Supervisor: Amos Breskin

Comparison of the biophysical effects on DNA, of protons and alpha-particles of equal mean


  • Dosimetry concepts and apparatus
  • Microdosimetry and nanodosimetry
  • Models and simulations
  • Interaction of radiation with matter

The objective of this project is the study of the physical and biological effects related to the stochastic nature of radiation-induced energy deposition in matter, in nanometric scales.

  The characterization of the biological effectiveness of ionizing radiation is currently evaluated by its LET value, corresponding to the mean ionization per unit length deposited at the cells' scales. However, it is now well recognized that the damage caused to the DNA molecule by stochastic radiation effects will determine the cell's chances of survival.

  In this work we prove, for the first time, that equal-LET particles differ in their biological effectiveness.
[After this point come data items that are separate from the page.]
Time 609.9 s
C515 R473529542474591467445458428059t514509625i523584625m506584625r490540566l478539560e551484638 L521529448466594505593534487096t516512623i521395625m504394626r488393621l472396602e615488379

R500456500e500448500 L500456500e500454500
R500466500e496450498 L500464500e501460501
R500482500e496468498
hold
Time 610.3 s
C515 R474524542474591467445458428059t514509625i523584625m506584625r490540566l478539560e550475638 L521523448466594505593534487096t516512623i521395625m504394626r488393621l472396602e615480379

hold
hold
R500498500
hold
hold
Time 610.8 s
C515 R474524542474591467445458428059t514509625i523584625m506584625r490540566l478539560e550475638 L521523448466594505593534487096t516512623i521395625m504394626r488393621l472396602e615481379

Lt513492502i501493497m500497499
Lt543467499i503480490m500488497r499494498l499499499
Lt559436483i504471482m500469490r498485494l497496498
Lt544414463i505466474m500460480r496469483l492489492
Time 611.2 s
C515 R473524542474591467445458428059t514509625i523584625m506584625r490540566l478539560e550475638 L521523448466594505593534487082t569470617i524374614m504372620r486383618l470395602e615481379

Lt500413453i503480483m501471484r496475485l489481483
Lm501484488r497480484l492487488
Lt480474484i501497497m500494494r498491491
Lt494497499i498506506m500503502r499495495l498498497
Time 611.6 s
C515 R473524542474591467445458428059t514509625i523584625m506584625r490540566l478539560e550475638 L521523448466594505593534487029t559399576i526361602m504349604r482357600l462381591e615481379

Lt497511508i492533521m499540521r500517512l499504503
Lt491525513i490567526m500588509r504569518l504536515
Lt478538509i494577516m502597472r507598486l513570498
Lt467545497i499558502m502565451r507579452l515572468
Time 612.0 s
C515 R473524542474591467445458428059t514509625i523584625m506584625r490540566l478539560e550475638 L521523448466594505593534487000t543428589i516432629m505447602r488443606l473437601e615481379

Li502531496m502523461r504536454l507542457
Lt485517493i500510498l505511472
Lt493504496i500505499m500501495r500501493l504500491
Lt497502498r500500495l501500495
The reason for this difference lies in the nanometric structure of the particles' ionization patterns, of which the spatial density depends on the particle type and energy.

  We base our research on the physical measurements of ionization patterns on nanometric, DNA-like, scales; we use a novel nanodosimetric experimental system developed in our group, measuring precisely the ionization in a small gas model of the DNA. In addition, we conduct direct biological measurements of the radiation-induced damage to plasmid DNA, in which we compare the type and amount of damage caused by the equal-LET particles. The experimental work is accompanied by extensive model-based simulations.

  We may conclude that the degree of ionization clustering on DNA scales is the most relevant in the determination of the biological effectiveness of ionizing radiation.